Second, even if Bach had done that, it would still be a perfectly legitimate aesthetic choice to disregard such injunctions. There is nothing objectionable in Grimaud putting a romantic spin on Bach. If she finds an element in baroque music that she would like to draw out and express in her own way, then what she produces is her own art, which deserves to be evaluated on its own terms. Shakespeare stole his plotlines from Plutarch and other sources, but we wouldn't dream of criticizing him for not telling the "true" story of how Julius Caesar was killed! If you don't like Shakespeare's Julius Caesar on its own terms, then that is a reasonable position to take, but you can't condemn him for somehow betraying Plutarch or not understanding what Plutarch was trying to do. Likewise, if Grimaud's statement doesn't resonate with you--if you consider romanticism to be "oozing"--then that's fine, and you have a right to dislike the work.

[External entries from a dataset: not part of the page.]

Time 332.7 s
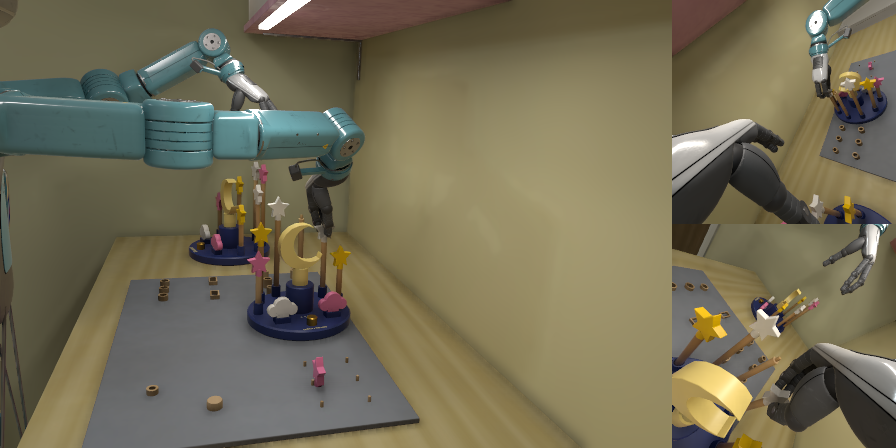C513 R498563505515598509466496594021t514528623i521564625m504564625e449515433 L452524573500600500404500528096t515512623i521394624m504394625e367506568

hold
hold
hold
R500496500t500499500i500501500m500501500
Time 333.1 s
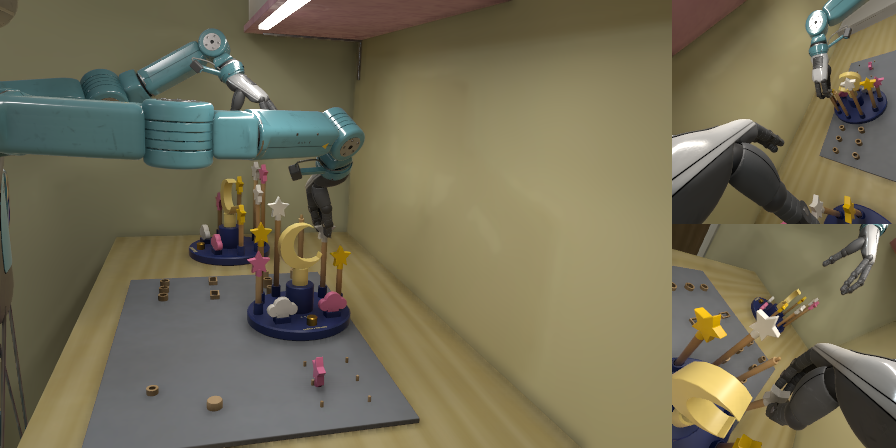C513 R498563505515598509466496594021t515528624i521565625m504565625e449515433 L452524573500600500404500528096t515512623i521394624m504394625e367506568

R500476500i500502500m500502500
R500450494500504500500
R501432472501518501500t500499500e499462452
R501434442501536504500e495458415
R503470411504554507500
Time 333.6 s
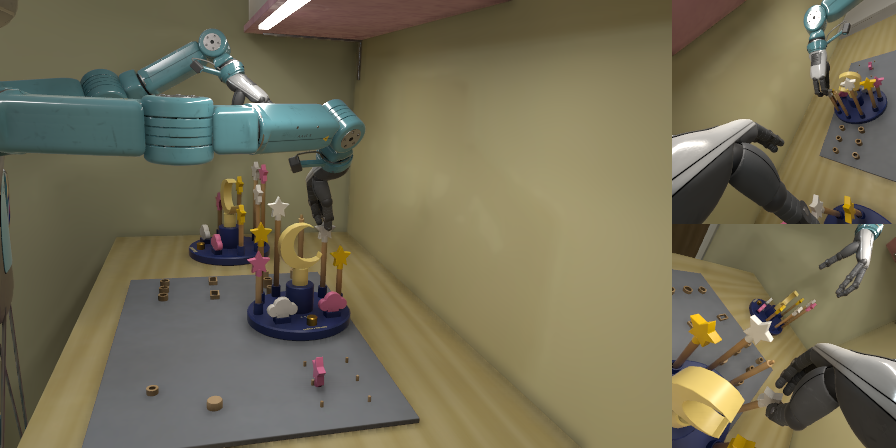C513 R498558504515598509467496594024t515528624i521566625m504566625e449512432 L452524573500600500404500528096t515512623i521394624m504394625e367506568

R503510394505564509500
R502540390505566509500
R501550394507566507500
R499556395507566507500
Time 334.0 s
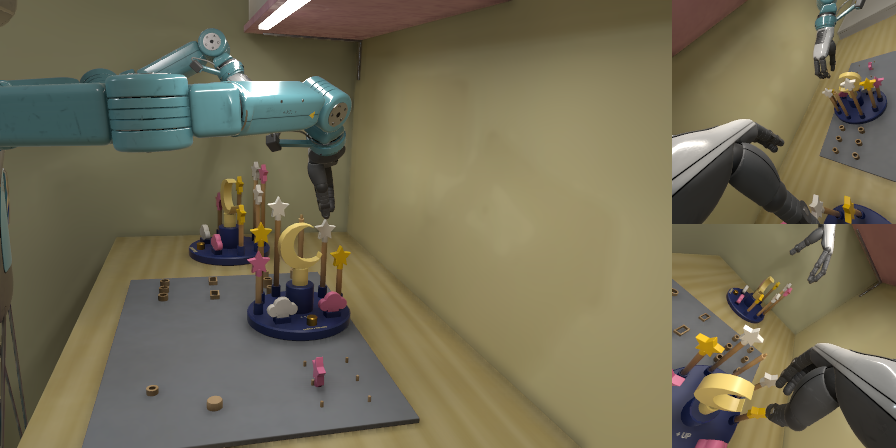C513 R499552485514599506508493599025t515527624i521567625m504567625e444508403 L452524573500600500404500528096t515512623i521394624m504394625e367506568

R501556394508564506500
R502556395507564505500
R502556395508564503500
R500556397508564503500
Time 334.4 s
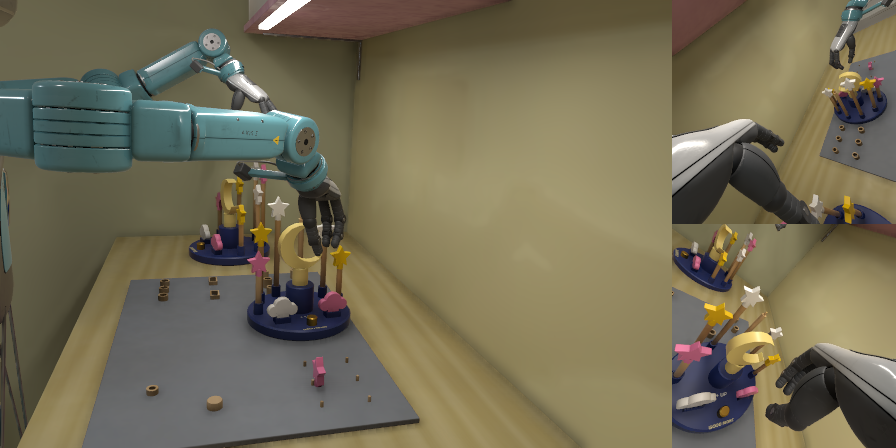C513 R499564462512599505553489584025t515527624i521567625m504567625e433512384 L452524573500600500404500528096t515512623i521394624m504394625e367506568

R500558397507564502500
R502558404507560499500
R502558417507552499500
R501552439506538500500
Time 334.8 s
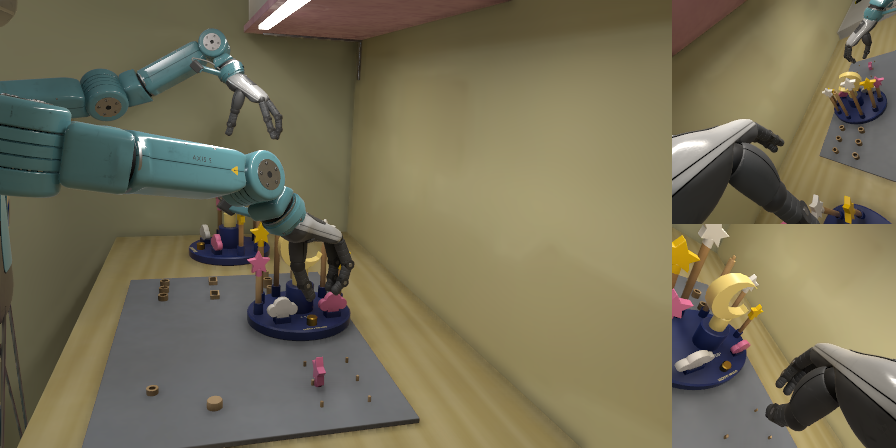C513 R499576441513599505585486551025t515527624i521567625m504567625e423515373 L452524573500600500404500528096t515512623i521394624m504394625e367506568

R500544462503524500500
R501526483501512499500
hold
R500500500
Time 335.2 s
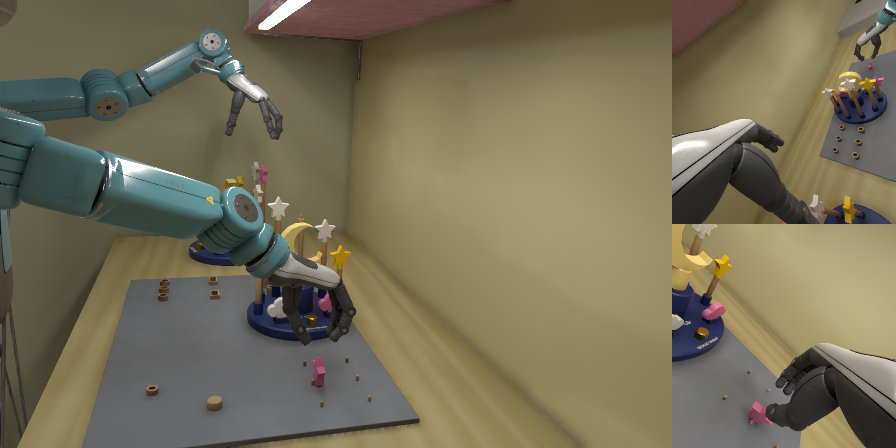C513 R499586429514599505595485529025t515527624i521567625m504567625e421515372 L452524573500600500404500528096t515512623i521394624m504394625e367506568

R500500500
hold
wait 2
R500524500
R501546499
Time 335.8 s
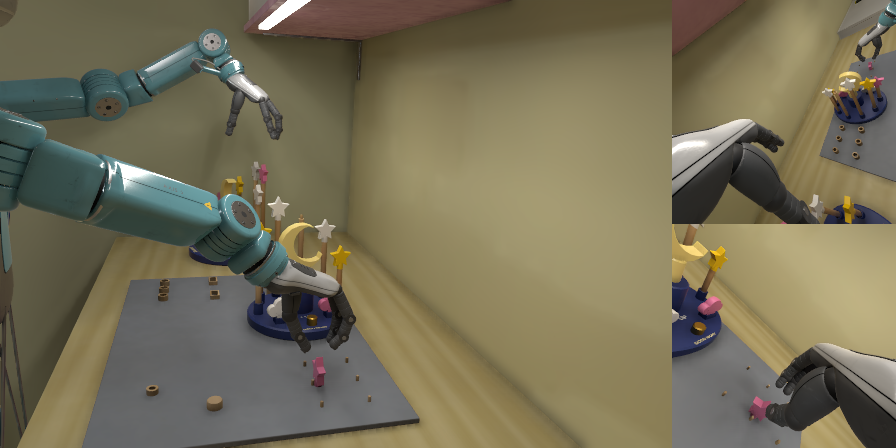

But as long as she's competent at the keyboard (which she certainly is, in spades), then there's no basis other than snobbery for criticizing her for not being "true" to Bach, which 1) she does not claim to be, 2) she has no obligation to be, and 3) no person ever actually could be anyway.
So much for "villegem." Now, how well does the product hold up? Very well indeed. There are some minor problems--Grimaud tends to make certain whispering noises while playing that can be a little distracting. Not like Keith Jarrett or anything, but a little annoying at times. And there are some parts of the concerto that get a little dull. They last no more than a minute, though. And, again, the Prelude and Fugue in A Minor (as transcribed by Liszt--again, Grimaud doesn't pretend to be performing some abstract Authoritative Bach) is marvelous. She draws out things in Bach's music that I had not noticed before, and has given me a greater appreciation for his artistry also. And what more can one ask of a concert pianist?"